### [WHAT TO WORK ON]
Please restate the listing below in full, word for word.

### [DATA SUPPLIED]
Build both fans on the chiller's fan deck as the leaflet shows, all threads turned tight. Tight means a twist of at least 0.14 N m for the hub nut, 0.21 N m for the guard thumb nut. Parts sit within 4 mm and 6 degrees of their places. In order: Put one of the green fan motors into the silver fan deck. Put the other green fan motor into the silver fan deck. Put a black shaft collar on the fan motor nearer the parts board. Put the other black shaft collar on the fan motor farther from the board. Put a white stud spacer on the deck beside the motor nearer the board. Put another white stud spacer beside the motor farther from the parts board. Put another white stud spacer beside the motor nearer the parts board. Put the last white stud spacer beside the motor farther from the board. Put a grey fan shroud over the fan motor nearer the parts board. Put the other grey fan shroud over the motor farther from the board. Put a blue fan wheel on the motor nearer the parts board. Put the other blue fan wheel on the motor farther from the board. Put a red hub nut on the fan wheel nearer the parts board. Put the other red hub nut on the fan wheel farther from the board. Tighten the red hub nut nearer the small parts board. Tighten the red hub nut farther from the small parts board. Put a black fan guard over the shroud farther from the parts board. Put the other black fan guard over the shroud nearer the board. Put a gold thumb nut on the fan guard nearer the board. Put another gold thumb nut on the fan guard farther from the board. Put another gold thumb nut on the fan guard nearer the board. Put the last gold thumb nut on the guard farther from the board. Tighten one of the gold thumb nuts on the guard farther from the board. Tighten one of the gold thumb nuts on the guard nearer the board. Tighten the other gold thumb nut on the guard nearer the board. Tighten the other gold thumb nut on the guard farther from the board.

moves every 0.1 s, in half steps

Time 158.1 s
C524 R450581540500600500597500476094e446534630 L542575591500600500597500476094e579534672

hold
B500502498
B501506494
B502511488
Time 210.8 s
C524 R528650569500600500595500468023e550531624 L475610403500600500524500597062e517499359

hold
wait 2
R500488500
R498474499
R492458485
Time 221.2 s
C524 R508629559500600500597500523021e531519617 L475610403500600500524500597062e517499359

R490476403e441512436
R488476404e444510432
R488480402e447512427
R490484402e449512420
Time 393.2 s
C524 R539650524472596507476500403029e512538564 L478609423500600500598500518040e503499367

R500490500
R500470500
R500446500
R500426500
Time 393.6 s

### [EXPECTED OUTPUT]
Build both fans on the chiller's fan deck as the leaflet shows, all threads turned tight. Tight means a twist of at least 0.14 N m for the hub nut, 0.21 N m for the guard thumb nut. Parts sit within 4 mm and 6 degrees of their places. In order: Put one of the green fan motors into the silver fan deck. Put the other green fan motor into the silver fan deck. Put a black shaft collar on the fan motor nearer the parts board. Put the other black shaft collar on the fan motor farther from the board. Put a white stud spacer on the deck beside the motor nearer the board. Put another white stud spacer beside the motor farther from the parts board. Put another white stud spacer beside the motor nearer the parts board. Put the last white stud spacer beside the motor farther from the board. Put a grey fan shroud over the fan motor nearer the parts board. Put the other grey fan shroud over the motor farther from the board. Put a blue fan wheel on the motor nearer the parts board. Put the other blue fan wheel on the motor farther from the board. Put a red hub nut on the fan wheel nearer the parts board. Put the other red hub nut on the fan wheel farther from the board. Tighten the red hub nut nearer the small parts board. Tighten the red hub nut farther from the small parts board. Put a black fan guard over the shroud farther from the parts board. Put the other black fan guard over the shroud nearer the board. Put a gold thumb nut on the fan guard nearer the board. Put another gold thumb nut on the fan guard farther from the board. Put another gold thumb nut on the fan guard nearer the board. Put the last gold thumb nut on the guard farther from the board. Tighten one of the gold thumb nuts on the guard farther from the board. Tighten one of the gold thumb nuts on the guard nearer the board. Tighten the other gold thumb nut on the guard nearer the board. Tighten the other gold thumb nut on the guard farther from the board.

moves every 0.1 s, in half steps

Time 158.1 s
C524 R450581540500600500597500476094e446534630 L542575591500600500597500476094e579534672

hold
B500502498
B501506494
B502511488
Time 210.8 s
C524 R528650569500600500595500468023e550531624 L475610403500600500524500597062e517499359

hold
wait 2
R500488500
R498474499
R492458485
Time 221.2 s
C524 R508629559500600500597500523021e531519617 L475610403500600500524500597062e517499359

R490476403e441512436
R488476404e444510432
R488480402e447512427
R490484402e449512420
Time 393.2 s
C524 R539650524472596507476500403029e512538564 L478609423500600500598500518040e503499367

R500490500
R500470500
R500446500
R500426500
Time 393.6 s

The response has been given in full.